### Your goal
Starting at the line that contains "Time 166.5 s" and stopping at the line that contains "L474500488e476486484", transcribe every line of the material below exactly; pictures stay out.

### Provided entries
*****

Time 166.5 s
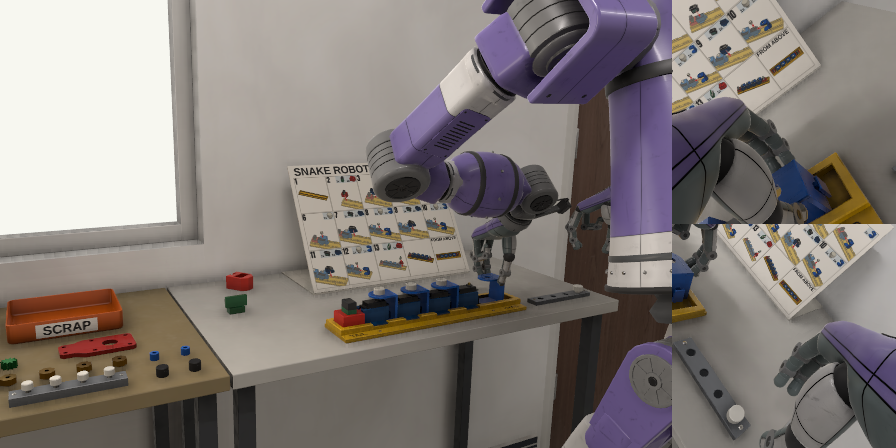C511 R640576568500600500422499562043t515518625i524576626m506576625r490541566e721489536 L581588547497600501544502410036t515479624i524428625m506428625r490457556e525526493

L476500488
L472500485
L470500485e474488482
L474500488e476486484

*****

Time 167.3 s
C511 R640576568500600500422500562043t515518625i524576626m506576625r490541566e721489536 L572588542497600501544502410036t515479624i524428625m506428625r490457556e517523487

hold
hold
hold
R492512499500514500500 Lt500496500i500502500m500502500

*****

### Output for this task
Time 166.5 s
C511 R640576568500600500422499562043t515518625i524576626m506576625r490541566e721489536 L581588547497600501544502410036t515479624i524428625m506428625r490457556e525526493

L476500488
L472500485
L470500485e474488482
L474500488e476486484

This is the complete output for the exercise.